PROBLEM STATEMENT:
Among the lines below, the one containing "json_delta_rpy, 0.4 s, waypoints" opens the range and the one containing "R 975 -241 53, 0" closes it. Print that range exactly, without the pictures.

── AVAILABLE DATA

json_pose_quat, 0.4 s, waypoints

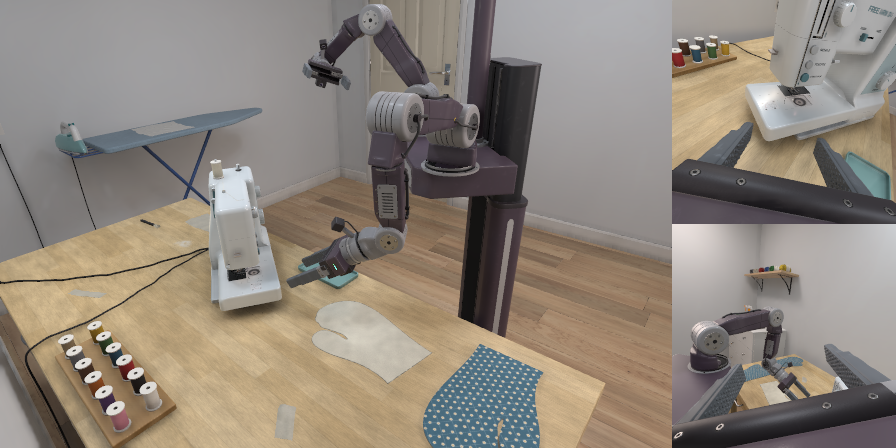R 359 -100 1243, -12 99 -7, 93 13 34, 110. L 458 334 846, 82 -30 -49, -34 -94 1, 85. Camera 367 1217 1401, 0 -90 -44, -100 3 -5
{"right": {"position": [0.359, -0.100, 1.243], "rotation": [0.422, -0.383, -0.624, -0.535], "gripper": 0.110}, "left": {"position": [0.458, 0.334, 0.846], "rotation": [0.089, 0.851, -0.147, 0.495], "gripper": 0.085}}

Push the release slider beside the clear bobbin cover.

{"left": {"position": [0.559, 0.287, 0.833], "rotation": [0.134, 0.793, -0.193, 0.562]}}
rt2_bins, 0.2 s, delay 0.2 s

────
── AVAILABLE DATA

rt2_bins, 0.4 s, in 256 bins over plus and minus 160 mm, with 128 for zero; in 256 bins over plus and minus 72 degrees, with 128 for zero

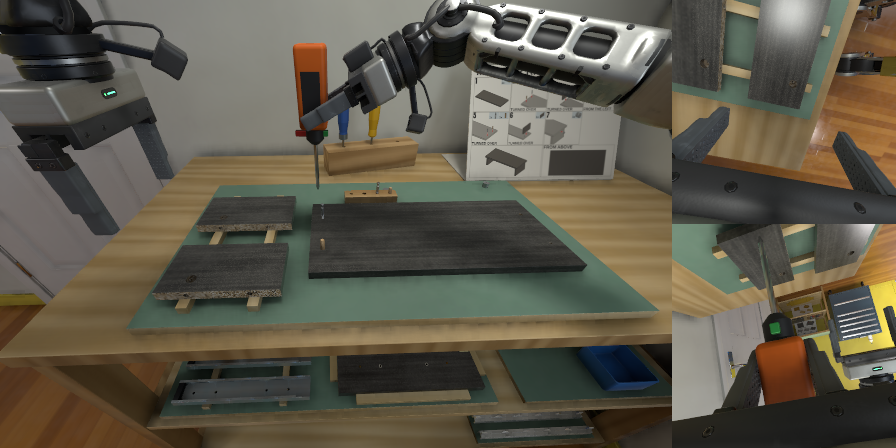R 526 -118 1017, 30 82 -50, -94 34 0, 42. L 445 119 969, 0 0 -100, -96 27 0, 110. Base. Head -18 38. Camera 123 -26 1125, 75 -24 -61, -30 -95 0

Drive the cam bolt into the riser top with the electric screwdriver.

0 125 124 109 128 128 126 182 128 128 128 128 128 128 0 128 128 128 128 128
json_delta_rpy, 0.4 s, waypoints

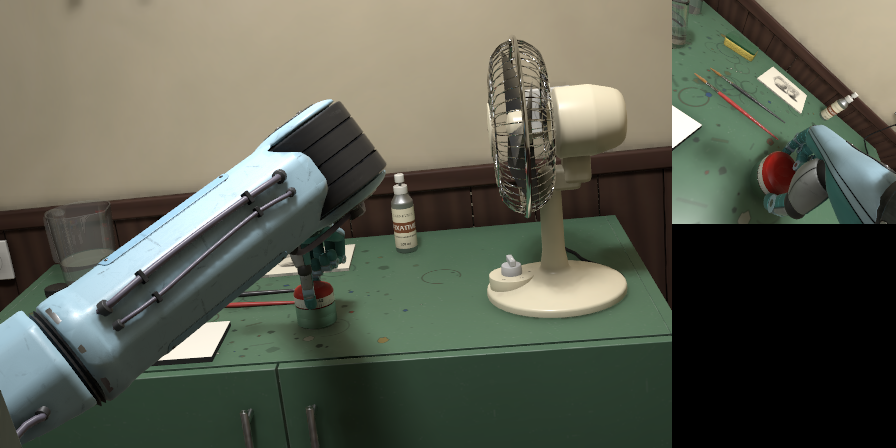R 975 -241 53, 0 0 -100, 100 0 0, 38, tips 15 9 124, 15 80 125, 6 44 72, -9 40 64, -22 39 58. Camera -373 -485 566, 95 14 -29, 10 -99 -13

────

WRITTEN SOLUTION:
json_delta_rpy, 0.4 s, waypoints

R 975 -241 53, 0 0 -100, 100 0 0, 38, tips 15 9 124, 15 80 125, 6 44 72, -9 40 64, -22 39 58. Camera -373 -485 566, 95 14 -29, 10 -99 -13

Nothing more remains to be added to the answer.